The Abortion, Part I

     It all begins on the day of my appointment at Planned Parenthood. It's cold, December of 2008, and I am seventeen years old. It starts with my mother furiously signing paperwork, before she leaves in a bustle; though not before noting in amusement that my insurance would have paid for it. Meanwhile, my boyfriend takes out all his savings from his wallet, and I watch him with a a knot in my throat. It's ironic; my mother is the one forcing me to have this procedure, but she is the only one involved that isn't paying for it in any way. My boyfriend stays, and he holds my hand, his face drawn. After it's paid for and I can see the doctor and a few nurses, they explain that I'm going to get an ultrasound, I'm going to take some pills or maybe get the surgical procedure depending on how far along I am, and if I want to change my mind, this is the time. They tell me about the cramps, passing blood clots the size of golf balls or even lemons, the vomiting.

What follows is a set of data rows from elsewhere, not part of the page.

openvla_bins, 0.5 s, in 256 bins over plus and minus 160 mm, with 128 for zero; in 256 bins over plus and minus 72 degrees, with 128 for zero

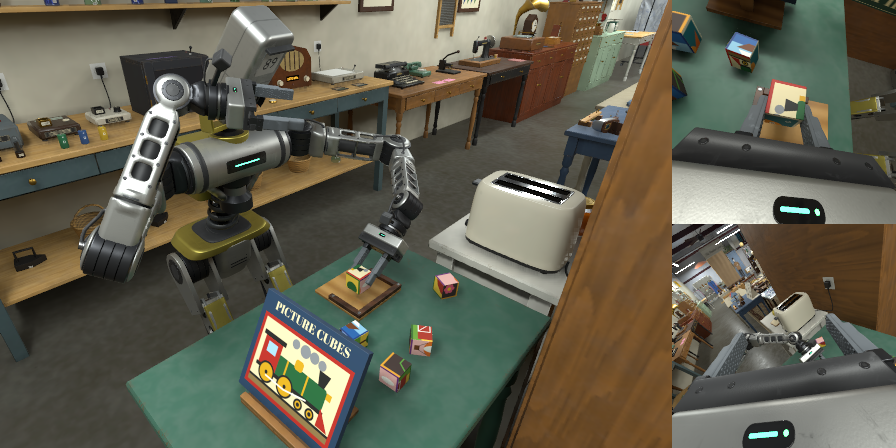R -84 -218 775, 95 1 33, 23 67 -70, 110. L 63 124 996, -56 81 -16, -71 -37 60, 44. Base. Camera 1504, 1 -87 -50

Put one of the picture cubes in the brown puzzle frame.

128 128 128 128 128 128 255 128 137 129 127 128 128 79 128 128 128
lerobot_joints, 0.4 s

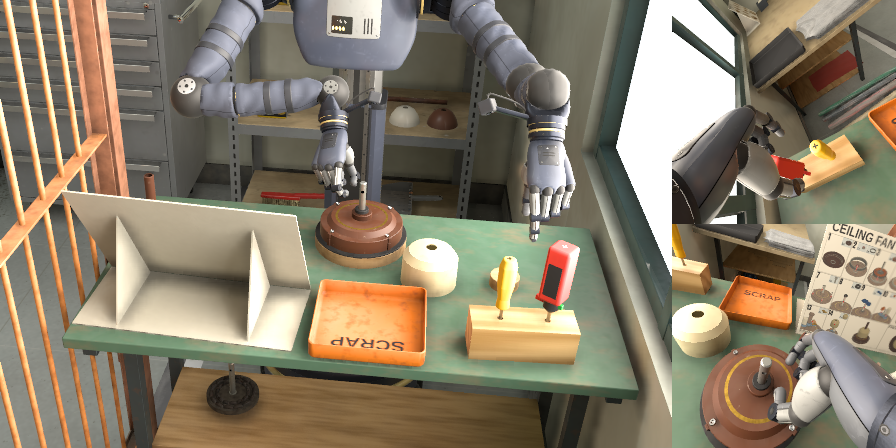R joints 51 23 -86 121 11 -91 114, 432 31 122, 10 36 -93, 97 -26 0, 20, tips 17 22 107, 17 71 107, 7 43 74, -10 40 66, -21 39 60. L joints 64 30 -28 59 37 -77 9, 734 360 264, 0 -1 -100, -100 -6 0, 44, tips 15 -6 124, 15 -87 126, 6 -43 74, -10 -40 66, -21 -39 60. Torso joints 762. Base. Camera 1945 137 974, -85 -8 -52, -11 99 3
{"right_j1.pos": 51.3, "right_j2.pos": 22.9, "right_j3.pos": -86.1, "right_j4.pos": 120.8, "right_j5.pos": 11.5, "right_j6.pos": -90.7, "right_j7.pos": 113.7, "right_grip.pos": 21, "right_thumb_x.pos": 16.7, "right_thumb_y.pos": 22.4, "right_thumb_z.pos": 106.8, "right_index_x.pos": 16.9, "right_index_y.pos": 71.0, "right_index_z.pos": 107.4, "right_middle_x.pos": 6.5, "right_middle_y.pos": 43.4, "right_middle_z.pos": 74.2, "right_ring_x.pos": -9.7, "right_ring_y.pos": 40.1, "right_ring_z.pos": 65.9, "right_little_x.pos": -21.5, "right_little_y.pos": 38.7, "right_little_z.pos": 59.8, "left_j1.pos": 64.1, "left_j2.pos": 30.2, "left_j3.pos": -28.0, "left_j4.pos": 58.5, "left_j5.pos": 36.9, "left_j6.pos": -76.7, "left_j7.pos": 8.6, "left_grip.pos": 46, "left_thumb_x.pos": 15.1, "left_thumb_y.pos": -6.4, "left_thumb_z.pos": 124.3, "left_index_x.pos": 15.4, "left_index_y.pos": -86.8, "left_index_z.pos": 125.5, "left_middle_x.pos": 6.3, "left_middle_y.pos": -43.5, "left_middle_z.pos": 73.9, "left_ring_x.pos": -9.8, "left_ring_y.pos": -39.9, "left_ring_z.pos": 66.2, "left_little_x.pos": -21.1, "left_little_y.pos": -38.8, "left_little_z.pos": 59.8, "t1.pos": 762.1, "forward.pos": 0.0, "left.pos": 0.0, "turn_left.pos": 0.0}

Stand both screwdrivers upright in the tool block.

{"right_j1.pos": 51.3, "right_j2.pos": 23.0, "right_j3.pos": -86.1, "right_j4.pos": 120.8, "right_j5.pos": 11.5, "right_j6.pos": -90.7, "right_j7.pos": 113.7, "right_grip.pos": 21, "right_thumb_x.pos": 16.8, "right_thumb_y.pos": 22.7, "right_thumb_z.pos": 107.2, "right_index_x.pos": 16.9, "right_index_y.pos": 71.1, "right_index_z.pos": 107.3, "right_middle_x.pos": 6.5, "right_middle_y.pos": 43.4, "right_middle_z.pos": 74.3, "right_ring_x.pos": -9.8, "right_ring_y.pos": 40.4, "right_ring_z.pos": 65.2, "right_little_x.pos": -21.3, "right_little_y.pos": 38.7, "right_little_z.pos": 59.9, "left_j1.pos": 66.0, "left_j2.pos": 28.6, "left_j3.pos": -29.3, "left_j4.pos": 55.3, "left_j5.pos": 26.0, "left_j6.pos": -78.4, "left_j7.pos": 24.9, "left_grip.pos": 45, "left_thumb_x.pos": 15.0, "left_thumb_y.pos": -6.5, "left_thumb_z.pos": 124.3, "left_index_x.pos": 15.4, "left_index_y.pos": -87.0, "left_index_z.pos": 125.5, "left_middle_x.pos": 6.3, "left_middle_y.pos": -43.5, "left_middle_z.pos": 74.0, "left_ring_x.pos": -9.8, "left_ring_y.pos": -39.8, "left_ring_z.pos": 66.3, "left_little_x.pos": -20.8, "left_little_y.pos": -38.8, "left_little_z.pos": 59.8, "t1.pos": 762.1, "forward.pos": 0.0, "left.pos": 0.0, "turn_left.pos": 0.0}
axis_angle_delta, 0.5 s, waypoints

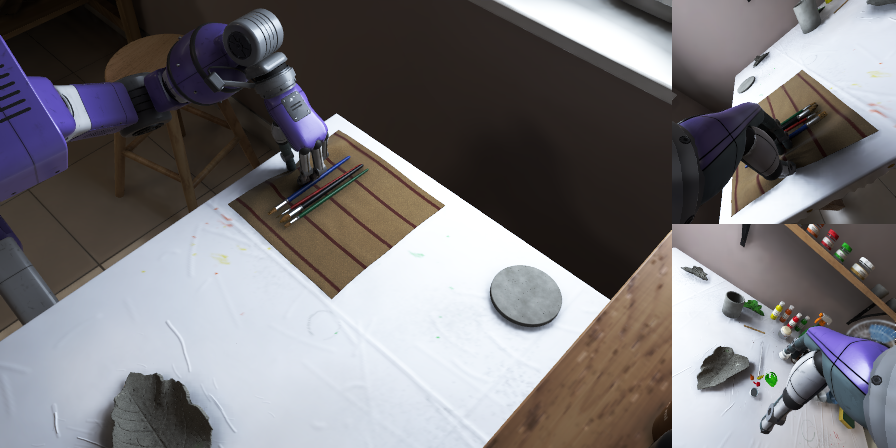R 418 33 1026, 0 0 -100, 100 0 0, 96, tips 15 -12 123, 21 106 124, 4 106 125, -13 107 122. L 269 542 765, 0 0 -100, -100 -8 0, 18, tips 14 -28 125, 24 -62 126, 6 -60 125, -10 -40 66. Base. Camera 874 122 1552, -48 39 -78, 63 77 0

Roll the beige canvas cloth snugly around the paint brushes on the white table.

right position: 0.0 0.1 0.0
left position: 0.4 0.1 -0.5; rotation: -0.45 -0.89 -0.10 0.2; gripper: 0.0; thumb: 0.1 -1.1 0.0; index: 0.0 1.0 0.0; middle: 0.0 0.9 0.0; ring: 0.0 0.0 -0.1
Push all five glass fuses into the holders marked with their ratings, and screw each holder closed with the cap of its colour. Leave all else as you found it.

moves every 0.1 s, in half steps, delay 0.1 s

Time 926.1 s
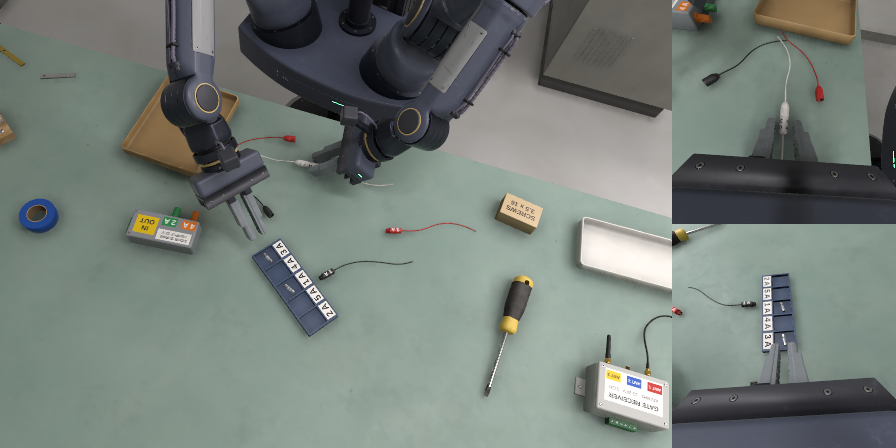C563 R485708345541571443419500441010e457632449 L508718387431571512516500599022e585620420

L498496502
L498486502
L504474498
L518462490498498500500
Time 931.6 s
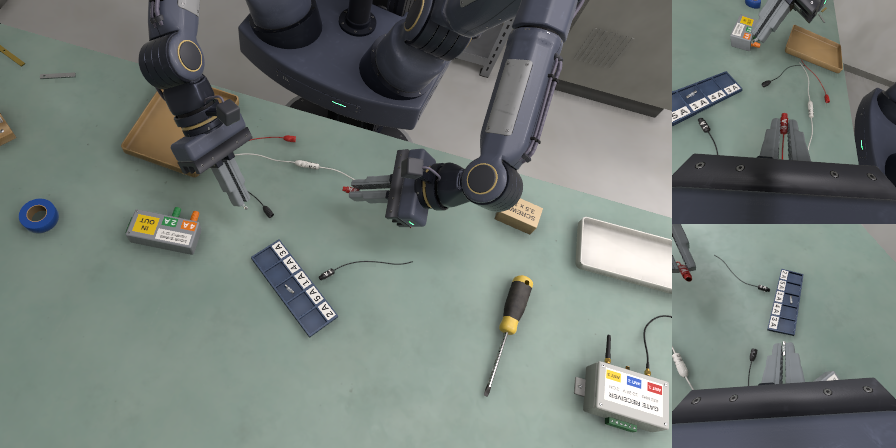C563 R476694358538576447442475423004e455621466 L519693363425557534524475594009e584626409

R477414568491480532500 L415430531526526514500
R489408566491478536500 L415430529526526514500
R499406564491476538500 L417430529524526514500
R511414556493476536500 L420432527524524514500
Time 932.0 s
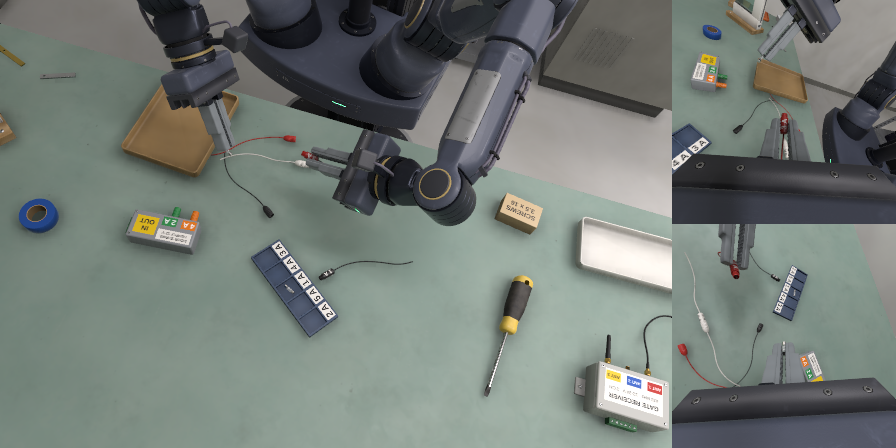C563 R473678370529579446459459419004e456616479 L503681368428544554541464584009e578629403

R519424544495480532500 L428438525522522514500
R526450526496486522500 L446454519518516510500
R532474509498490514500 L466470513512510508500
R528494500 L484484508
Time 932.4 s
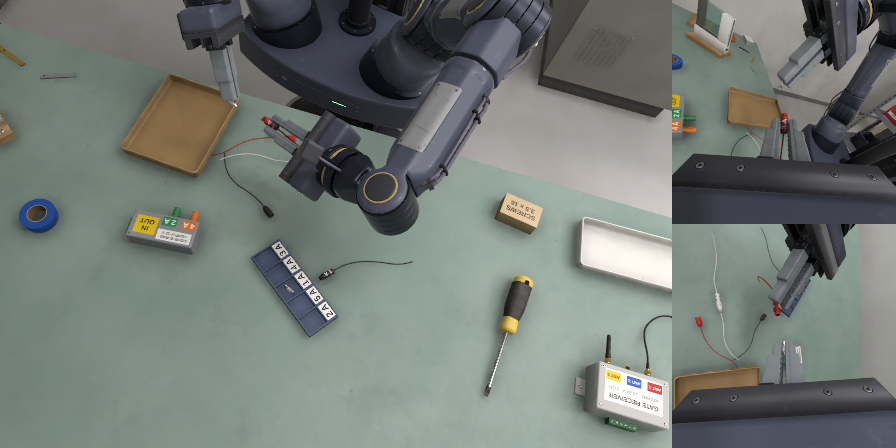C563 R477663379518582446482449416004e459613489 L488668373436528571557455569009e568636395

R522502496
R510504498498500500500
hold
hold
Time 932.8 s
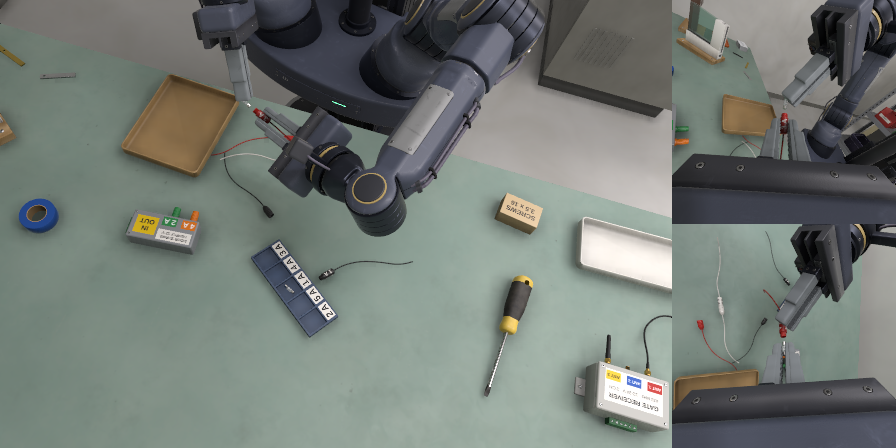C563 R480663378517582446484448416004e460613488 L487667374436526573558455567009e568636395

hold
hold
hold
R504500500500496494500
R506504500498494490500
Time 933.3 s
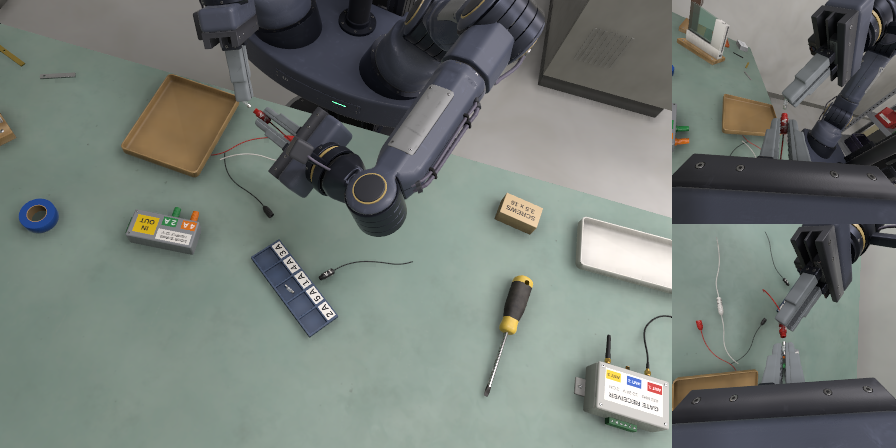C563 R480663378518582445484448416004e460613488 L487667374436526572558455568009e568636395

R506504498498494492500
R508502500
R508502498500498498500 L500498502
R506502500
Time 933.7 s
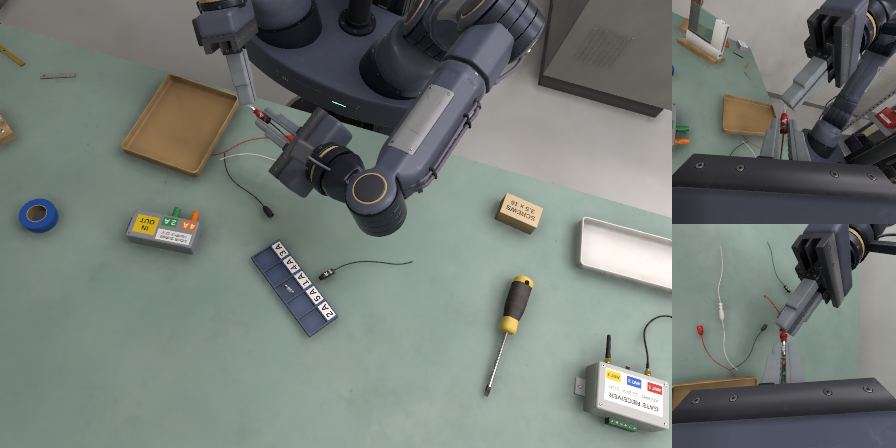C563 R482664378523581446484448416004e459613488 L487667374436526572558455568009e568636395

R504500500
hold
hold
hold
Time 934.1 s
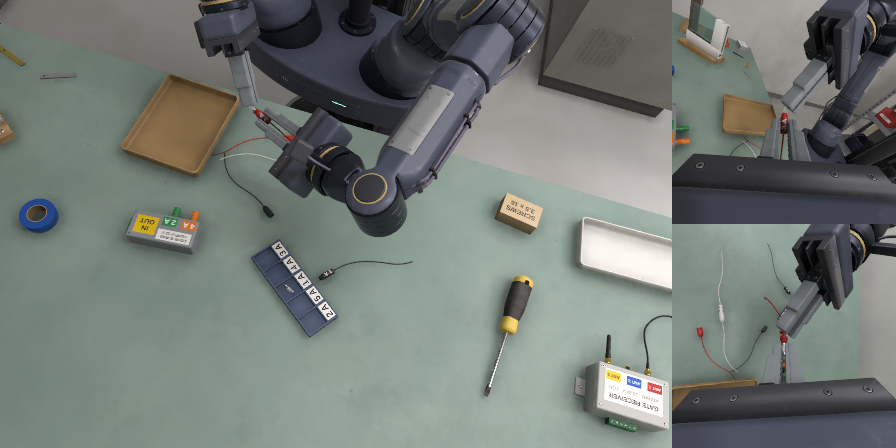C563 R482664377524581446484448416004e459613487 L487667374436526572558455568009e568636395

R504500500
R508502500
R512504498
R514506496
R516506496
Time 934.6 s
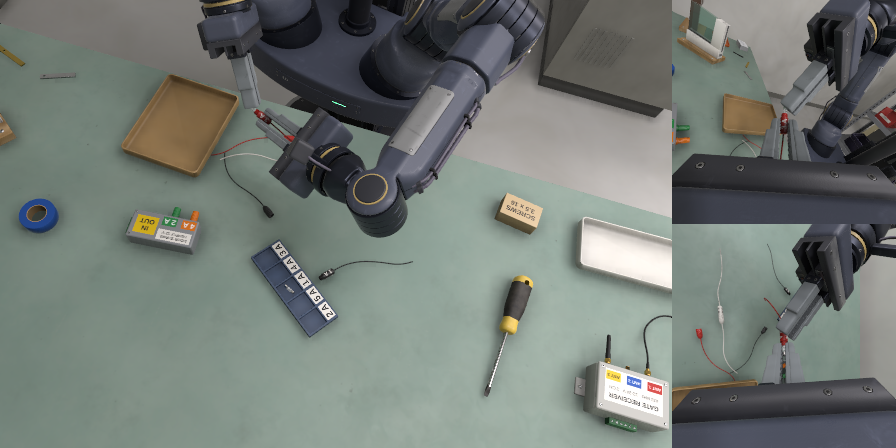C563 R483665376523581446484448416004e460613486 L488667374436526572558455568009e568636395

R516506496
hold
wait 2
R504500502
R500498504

      "Does it hurt?" I ask softly, and the doctor says, "A little, like cramps from your period." I feel like he's lying, like before stabbing someone in the butt with an especially long needle, "This is gonna sting a little."
      My boyfriend waits in the lobby while I am led to an examining room for my ultrasound. The nurse is a sweet African American woman that is happy and smiling, exchanging banter with me to help me feel more at ease. She  asks me what I am interested in, and I tell her I write short stories, "What kind?" she asks, probing my insides with a cold, latex covered stick, as she stares at a screen. I say, "Disturbing ones." She laughs and tells me she'd like to read them, and I say I'll bring her one to read, knowing I never will. After a few minutes she tells me I am indeed pregnant, and that I am not too far along to take the pills; something called a "chemical abortion." I choose that, because I am terrified of the idea of a vacuum of sorts between my legs sucking out the bloody tissue.  They hand me a couple pills to take right then, my boyfriend at my side again; I have three more bottles, one set that will prevent nausea, another that will force the developing fetus from my body, and the last that will prevent infection. I take the first two with that knot in my throat again, and the finality makes my stomach churn. My hand never leaves my belly, and I swear I can feel the pills churning inside, while I wish futilely for my mother.
        We leave in a gorgeous Mustang that my boyfriend's father has rented, as he's visiting his son from Virginia. He's raging over the various people that were rude to him at Planned Parenthood, obviously yearning to project his anger over something other than me or my mother. He drives erratically, and my stomach tosses  due to the pills my body is currently processing-not really due to any medical effect they are having, but at the thought of what they (and the other pills) will do to what could have been my baby. Our baby. I do not let on, but I love him intensely for his anger; he is angry for me, and for what will happen to me, and it feels good that someone cares, even when my mother doesn't.
       "Baby," I admonish, as he takes a turn especially fast, his expression dark, "You're making me nauseous."  I know the only way to talk sense into him is if I act like he is putting me in danger, even though he is the best driver I know, angry or not, and a shadow crosses his face before his brow eases and he says, "Sorry, baby," and slows down. We pull in front of my mother's house, a house that probably would never be my home again for real after this entire situation is over.
       Now that the pills are down, I know I should be relieved, know that I saved my life somehow, and I know later in a way that I did. I don't know that though, not at this moment. I just feel regret, even though it's too late to take it back, and hope that somewhere I will have the strength to take the rest of the pills the next morning.